College Football Playoff selection committee mock gives insight into future madness

College football's forthcoming Playoff might be preferable to its predecessor on paper, but in practice could remind why we can't have nice things.

College Football Playoff executive director (and former BCS head) Bill Hancock met with gathered journalists Saturday morning at the annual Association for Women in Sports Media convention. Hancock appeared to provide a glimpse into the relative transparency of the new Playoff selection process.

We already had a pretty good idea of what the selection process will look like, but only from a high level. The Playoff committee members will meet on Mondays and Tuesdays to produce weekly rankings, beginning October 28, which will decide both the two Playoff games and the four other New Year's bowls.

The selection committee voting guidelines show the committee's general emphasis. How rigidly they're enforced and how much emphasis is placed on things like conference championships over record alone remains very open to debate. An entire controversy arose a month back when committee chair and Arkansas AD Jeff Long said it's not the "most deserving" teams... it's the "best."

Saturday, Hancock appeared to show a list of Playoff's selection committee's 2015 mock -- it doesn't appear to be based on any particular recent season:

Ignoring some of the bolder projections (put down the pitchforks, #FSUTwitter), which would appear to be geared towards experimenting with some of the recusal guidelines, here's an educated guess on why the schools in the right hand column are grouped the way they are.

  • No. 1 seed Stanford, Pac-12 champions
  • No. 2 seed Michigan, Big Ten champions
  • No. 3 seed Duke, ACC champions
  • No. 4 seed Wisconsin, Big Ten runners-up
  • Florida, SEC champions
  • Clemson, ACC runners-up
  • Arizona State, Pac-12 runners-up
  • Oklahoma, Big 12 champions
  • Baylor, Big 12 No. 2
  • Oklahoma State, Big 12 No. 3
  • BYU, independent
  • Michigan State, Big Ten No. 3
  • San Diego State, best Group of Five
  • Georgia, SEC No. 2
  • Central Florida, Group of 5 No. 2

The biggest takeaway is that the committee won't shy from putting two teams from one conference in the pool of Playoff participants. After Long made his comments back in April, many speculated as such, even though that somewhat specifically went against the value of conference championships that had been emphasized otherwise.

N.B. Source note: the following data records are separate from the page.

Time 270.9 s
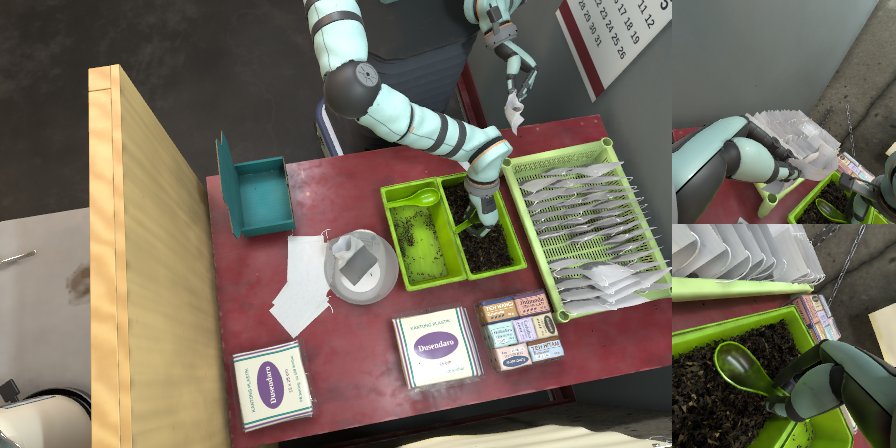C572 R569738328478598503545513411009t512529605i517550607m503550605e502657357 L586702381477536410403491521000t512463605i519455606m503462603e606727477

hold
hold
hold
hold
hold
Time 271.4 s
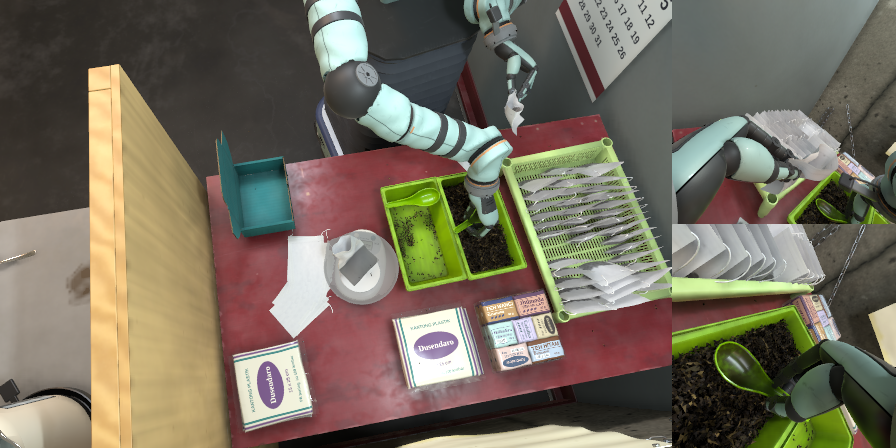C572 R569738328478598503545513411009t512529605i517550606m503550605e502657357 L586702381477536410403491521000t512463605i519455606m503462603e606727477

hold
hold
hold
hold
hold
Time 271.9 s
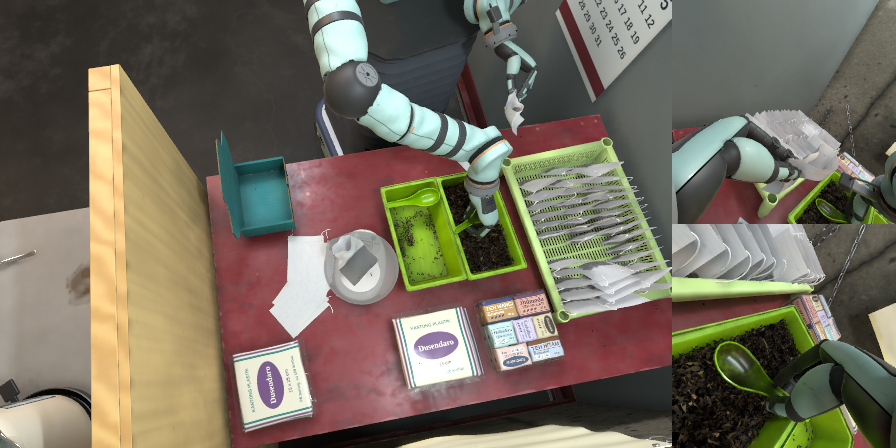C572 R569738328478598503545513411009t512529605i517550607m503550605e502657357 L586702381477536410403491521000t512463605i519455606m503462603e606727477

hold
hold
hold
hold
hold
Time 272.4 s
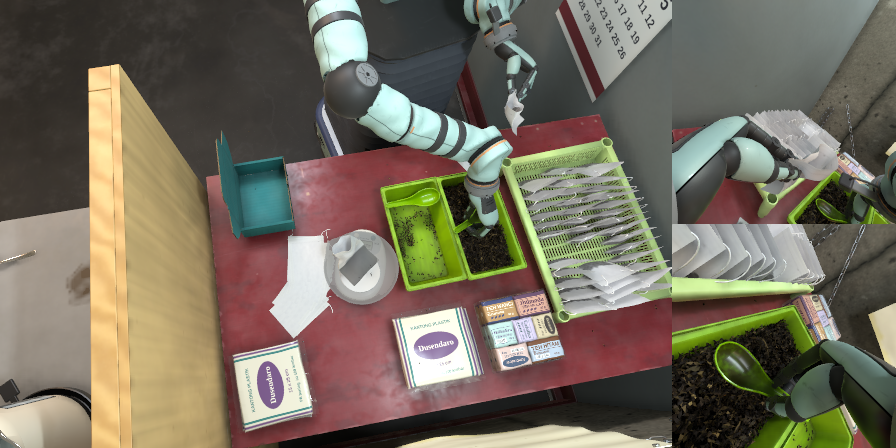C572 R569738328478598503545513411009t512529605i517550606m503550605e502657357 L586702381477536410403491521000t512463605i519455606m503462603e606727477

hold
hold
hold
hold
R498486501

While it's improbable the champion of the SEC finds itself on the outside looking in behind two other power conference members, the Big 12 (Oklahoma?), the Big Ten (Ohio State, Michigan State, or Wisconsin?) and other power champs without particularly strong bodies of works could.

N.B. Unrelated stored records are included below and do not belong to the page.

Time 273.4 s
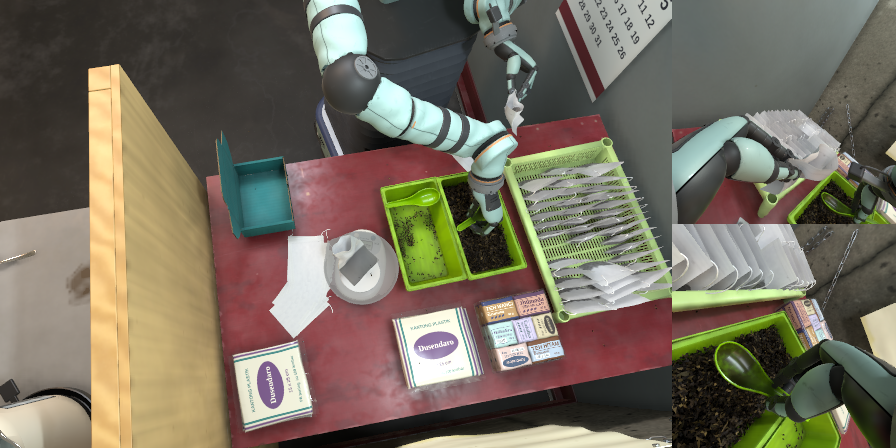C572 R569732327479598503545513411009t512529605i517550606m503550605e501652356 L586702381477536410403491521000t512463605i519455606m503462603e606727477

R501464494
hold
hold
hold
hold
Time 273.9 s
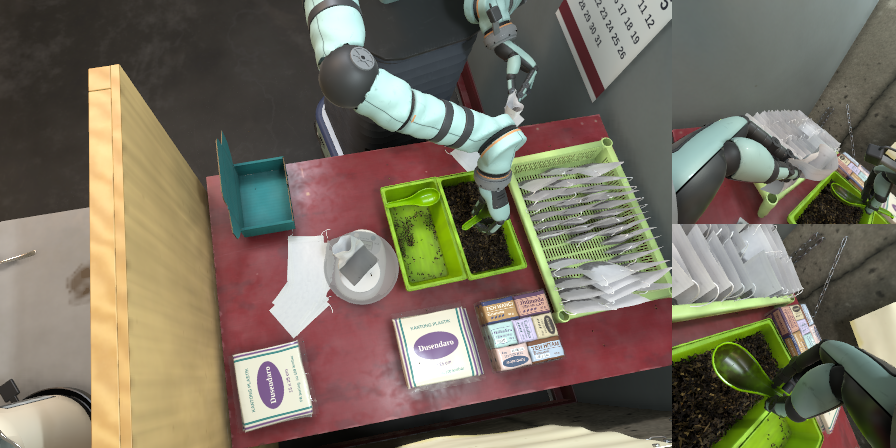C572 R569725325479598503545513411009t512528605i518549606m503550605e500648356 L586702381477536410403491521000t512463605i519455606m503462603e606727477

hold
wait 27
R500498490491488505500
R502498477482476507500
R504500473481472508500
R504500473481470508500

It's also interesting to note that Michigan hails from the Big Ten East while Wisconsin's out of the West, indicating it may be possible to lose a conference championship game and still make the field of four (ostensibly due to being unbeaten prior to the loss). On the flip side, we probably shouldn't read too much into that, as our history with the BCS would suggest the second best team in a conference on the periphery of a title game berth tends to be the divisional runner-up to the champion of that league, not the one that loses the league title game.

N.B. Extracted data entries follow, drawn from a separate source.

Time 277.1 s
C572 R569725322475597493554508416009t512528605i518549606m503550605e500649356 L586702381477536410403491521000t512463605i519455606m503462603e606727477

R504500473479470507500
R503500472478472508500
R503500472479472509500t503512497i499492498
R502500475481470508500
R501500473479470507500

San Diego State makes it in over the higher-ranked Michigan State, since teams from the five non-power conferences are guaranteed at least one spot in the six New Year's bowls. BYU doesn't count for that spot, since the Cougars (along with fellow independents Army and Navy) don't have any guaranteed path. Notre Dame has a partial tie with the Orange Bowl.

The selection process does seem to emphasize (as promised) geography, avoiding rematches, and quality of contest. The matchups pit the No. 8 team against the No. 11 in the Cotton (Oklahoma has a long history with the game), the No. 7 against the No. 10 in the Fiesta (a virtual home game for the Sun Devils, and the Big 12 has long been partners of this particular game), the No. 9 against the No. 13 in the Peach, and the ACC's runner-up (and overall No. 6) against the best team amongst available SEC, Big Ten, or Notre Dame offerings, in this case the SEC's hypothetical champion, Florida (the No. 5).

But the difficulty in adhering to a ton of arbitrary guidelines is exposed. Because were the SEC's champ not already in the Playoff in a year the Rose and/or Sugar Bowl are hosting semifinals, it's supposed to go anywhere *but* the Orange Bowl, as that's the rule when the Rose and Sugar are the Playoff bowls.

Other than seeing how farfetched some of the hypothetical teams are, this quick, potential veer into the future only reminds how arbitrary and open to scrutiny this entire endeavor will ultimately prove to be. Though in many years, the top three teams will likely be clear as can be -- leaving team No. 4 versus 5 as the only debate -- even in the cleanest scenarios, the relatively straightforward BCS' automatic bids could seem preferable.